2.3. Primary productivity of under sea-ice phytoplankton
Rates of C fixation by phytoplankton (primary production) were measured using a dual 13C/15 N isotopic technique (Raimbault et al., 1999) as described in Massicotte et al. (2020). Column-integrated primary production between 0 and 20 m was calculated on the basis of rates measured at four depths (0.5, 1.5, 5, or 10 m, and 20 m beneath the sea ice). The depth of the integrated water column (i.e., 0–20 m) was chosen on the basis of the in-site euphotic zone depth. The euphotic zone (>0.415 mol photons m–2 d–1) was always shallower than 20 m before June 15 and was approximately 20 m after June 15 until July 7 (Oziel et al., 2019).
2.4. Diatom composition in the water column
For phytoplankton taxonomy and abundance, 70 mL water samples were taken from the surface (at 1.5, 5, or 10 m depth) through the 1 × 1-m sea-ice hole using Niskin bottles on May 25; June 17, 24, 27, and 29; and July 1. Samples were immediately fixed in 0.3 mL acidified Lugol’s solution for storage until microscopic analyses. At the laboratory, phytoplankton taxonomy and abundance were determined by concentrating 70 mL of sample in a sedimentation chamber (Utermöhl, 1931) followed by identification and counting using a Nikon Eclipse TS100 inverted microscope (as detailed in Lafond et al., 2019).

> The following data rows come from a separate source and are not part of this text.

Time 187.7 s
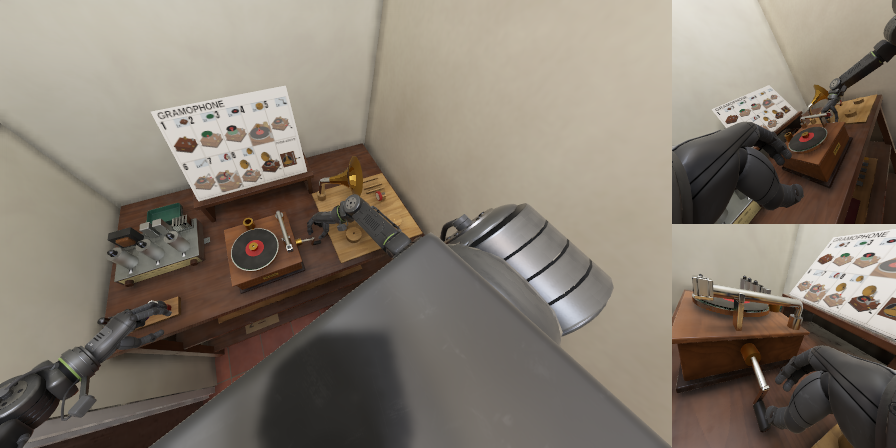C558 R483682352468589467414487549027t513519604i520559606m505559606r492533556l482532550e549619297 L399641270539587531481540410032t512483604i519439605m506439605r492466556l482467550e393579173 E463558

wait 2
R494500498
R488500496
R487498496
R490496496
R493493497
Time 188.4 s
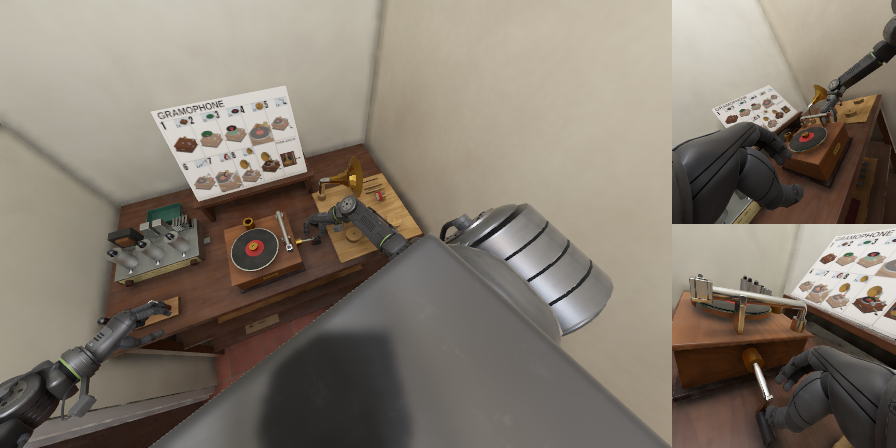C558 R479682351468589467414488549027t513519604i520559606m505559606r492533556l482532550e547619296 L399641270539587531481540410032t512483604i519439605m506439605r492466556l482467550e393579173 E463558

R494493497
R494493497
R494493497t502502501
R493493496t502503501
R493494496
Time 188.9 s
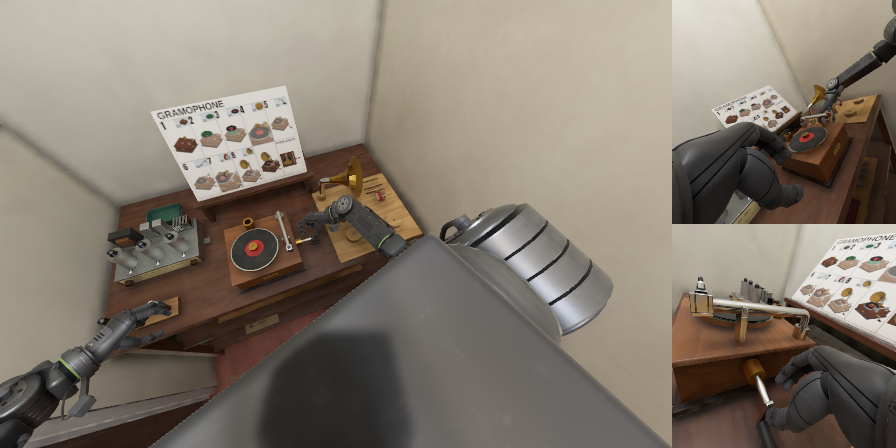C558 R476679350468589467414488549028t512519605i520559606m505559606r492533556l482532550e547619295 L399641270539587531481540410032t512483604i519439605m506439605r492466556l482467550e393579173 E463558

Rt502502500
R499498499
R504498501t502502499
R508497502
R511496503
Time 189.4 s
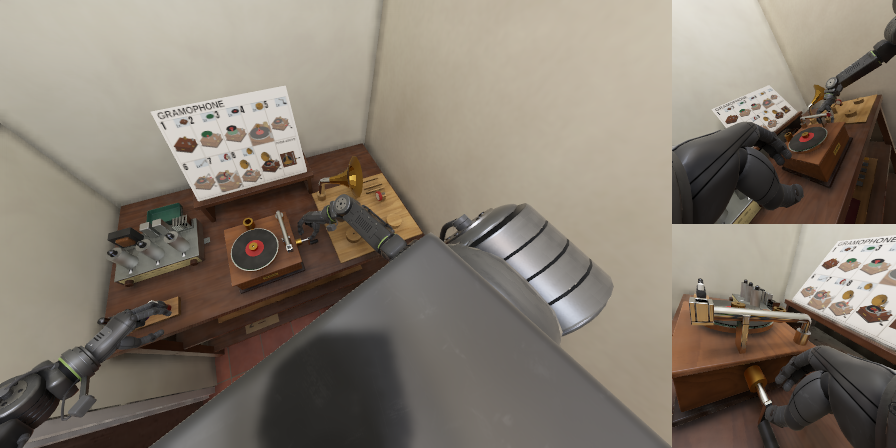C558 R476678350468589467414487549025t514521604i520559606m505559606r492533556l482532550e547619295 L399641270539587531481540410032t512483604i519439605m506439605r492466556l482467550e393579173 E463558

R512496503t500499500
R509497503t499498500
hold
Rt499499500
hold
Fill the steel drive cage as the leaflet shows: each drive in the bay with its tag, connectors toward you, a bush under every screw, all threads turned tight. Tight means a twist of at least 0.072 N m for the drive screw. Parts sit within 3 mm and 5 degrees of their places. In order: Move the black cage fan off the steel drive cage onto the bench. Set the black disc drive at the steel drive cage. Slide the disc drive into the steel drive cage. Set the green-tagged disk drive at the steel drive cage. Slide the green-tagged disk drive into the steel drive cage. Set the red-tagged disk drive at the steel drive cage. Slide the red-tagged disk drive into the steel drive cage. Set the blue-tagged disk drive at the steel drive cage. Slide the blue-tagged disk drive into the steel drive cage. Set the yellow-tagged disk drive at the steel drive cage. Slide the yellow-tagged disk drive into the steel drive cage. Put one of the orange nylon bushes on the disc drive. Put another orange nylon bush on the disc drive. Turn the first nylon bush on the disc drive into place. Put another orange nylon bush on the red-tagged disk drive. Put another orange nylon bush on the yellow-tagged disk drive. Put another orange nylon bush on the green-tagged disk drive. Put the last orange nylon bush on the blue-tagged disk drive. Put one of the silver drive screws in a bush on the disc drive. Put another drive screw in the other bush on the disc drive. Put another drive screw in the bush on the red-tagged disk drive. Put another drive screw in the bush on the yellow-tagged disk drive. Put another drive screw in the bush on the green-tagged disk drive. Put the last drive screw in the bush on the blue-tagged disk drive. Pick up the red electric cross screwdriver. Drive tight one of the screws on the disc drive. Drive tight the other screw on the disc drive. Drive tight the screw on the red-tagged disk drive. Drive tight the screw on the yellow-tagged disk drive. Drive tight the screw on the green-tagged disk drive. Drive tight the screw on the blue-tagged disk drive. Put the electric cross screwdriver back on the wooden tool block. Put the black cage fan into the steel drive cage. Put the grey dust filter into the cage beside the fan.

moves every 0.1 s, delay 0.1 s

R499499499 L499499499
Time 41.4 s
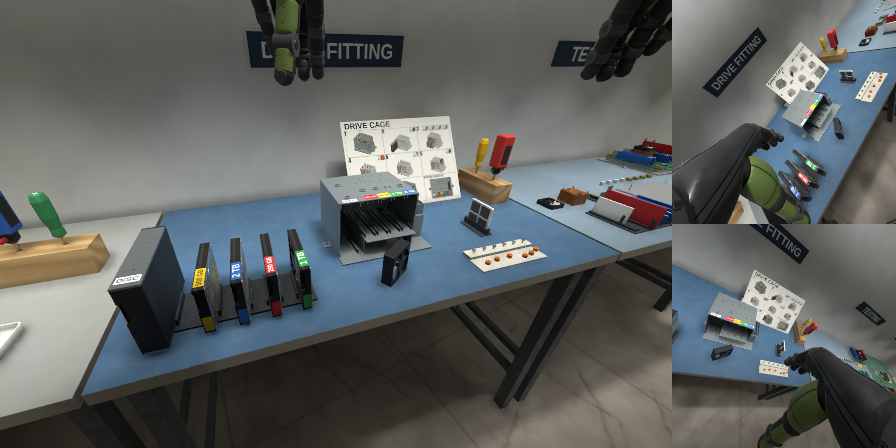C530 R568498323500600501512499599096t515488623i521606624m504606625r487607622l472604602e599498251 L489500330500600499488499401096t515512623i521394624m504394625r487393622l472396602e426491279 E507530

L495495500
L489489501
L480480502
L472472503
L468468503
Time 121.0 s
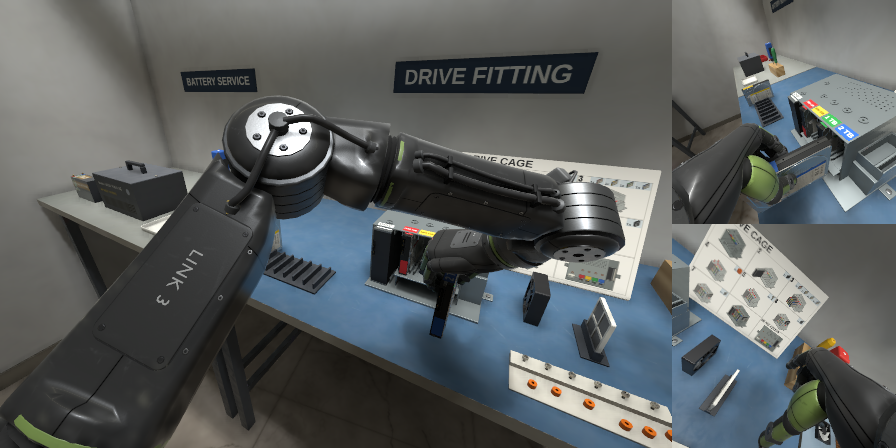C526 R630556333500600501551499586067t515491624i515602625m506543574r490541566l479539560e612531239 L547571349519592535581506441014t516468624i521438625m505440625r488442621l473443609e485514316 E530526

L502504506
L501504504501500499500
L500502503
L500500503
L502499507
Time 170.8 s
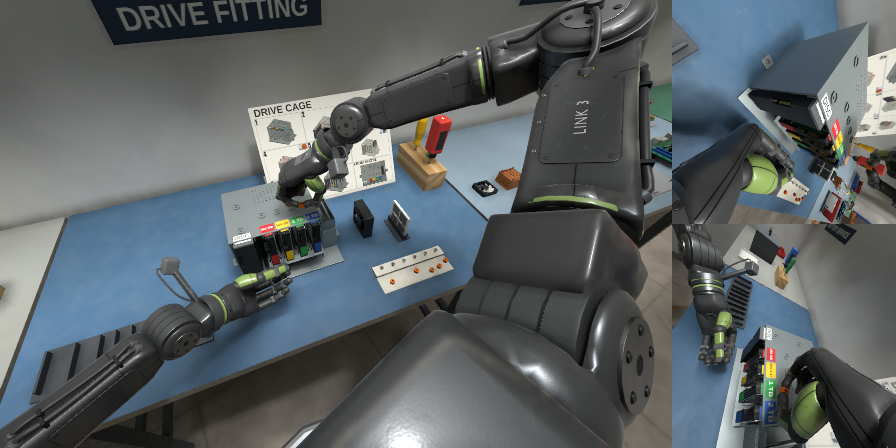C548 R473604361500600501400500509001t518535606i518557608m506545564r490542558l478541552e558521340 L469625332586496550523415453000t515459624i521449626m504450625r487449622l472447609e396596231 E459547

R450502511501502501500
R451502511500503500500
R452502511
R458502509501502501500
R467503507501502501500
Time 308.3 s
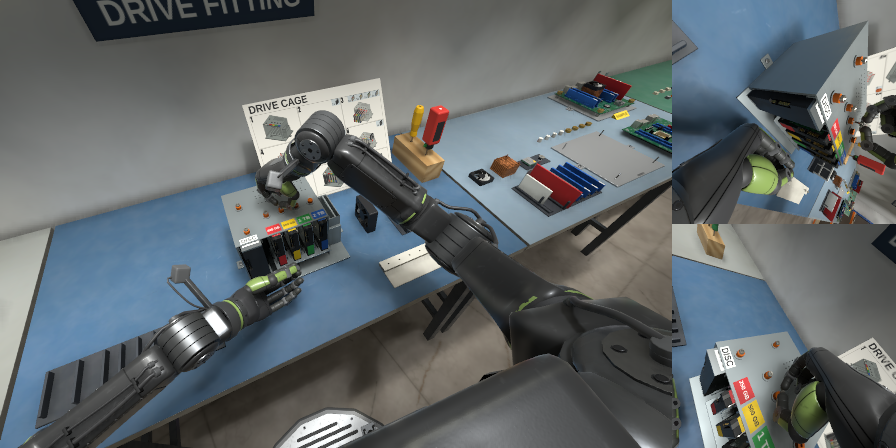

2.5. Copepod sampling, identification, and estimation of fecal pellet (FP) production and grazing rates
Zooplankton sampling was conducted through the 1 × 1-m sea-ice hole every 2–7 days between May 24 and July 7, 2016. A 200-µm mesh, 1-m mouth diameter conical net equipped with a rigid live-capture cod-end was hauled vertically from 100 m (from May 24 to June 21) or 30 m (from June 25 to July 10) to the surface at a towing speed of 0.3 m s–1. The towing depth was changed owing to reasons related to the sampling protocols of other studies, yet the change minimally affected the results of this study because the euphotic zone was about 20 m or less during the study period (Oziel et al., 2019). The filtered volume was estimated using a digital flowmeter with back-run stop (KC Denmark, Holmbladsvej, Denmark) mounted inside the 200-µm mesh net. The filtered volume was an averaged value from vertical net towing (100 m to the surface at a towing speed of 0.5 m s–1) on the days immediately before and after sampling (e.g., estimation of the value for June 16 was the averaged value of readings on June 15 and 17) because the towing speed for the experiments was too low to measure the filtered volume. To remove the effects of variation in the volume filtered because of the difference in net towing depth (30 or 100 m), the FP production rate and abundance of copepod specimens were standardized for those data using a towing distance of 100 m (i.e., the production rate per square meter = raw data × 100/towing depth). The net was deployed from the sea-ice hole at around 12:00 (± 4 h) local time.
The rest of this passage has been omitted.